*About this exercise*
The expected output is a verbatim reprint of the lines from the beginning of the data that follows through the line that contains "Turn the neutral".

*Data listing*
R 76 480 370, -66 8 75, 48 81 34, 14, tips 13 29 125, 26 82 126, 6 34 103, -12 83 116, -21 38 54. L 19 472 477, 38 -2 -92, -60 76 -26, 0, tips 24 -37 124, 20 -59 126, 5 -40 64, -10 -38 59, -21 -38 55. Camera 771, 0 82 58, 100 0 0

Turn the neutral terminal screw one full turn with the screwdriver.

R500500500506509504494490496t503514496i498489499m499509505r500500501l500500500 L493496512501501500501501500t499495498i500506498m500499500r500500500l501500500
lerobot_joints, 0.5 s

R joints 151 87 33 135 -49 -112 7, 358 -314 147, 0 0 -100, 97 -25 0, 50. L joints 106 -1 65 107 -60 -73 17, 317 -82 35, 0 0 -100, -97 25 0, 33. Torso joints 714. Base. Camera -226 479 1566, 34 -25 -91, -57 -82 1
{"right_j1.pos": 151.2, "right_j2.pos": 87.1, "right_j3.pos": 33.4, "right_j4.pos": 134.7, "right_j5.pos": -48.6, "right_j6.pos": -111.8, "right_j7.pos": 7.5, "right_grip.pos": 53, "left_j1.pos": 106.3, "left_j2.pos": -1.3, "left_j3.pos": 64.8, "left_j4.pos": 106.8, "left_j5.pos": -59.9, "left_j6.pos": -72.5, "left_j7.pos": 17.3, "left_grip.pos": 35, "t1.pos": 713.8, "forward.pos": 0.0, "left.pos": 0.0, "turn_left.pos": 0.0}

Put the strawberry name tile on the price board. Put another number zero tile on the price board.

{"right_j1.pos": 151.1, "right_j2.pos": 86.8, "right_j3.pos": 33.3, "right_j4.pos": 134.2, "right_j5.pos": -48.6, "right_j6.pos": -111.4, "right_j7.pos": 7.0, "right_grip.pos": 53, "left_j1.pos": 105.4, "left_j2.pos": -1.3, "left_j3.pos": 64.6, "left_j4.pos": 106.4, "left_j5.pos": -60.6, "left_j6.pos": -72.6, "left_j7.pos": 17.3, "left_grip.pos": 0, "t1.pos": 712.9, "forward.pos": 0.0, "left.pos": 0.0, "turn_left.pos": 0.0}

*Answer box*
R 76 480 370, -66 8 75, 48 81 34, 14, tips 13 29 125, 26 82 126, 6 34 103, -12 83 116, -21 38 54. L 19 472 477, 38 -2 -92, -60 76 -26, 0, tips 24 -37 124, 20 -59 126, 5 -40 64, -10 -38 59, -21 -38 55. Camera 771, 0 82 58, 100 0 0

Turn the neutral terminal screw one full turn with the screwdriver.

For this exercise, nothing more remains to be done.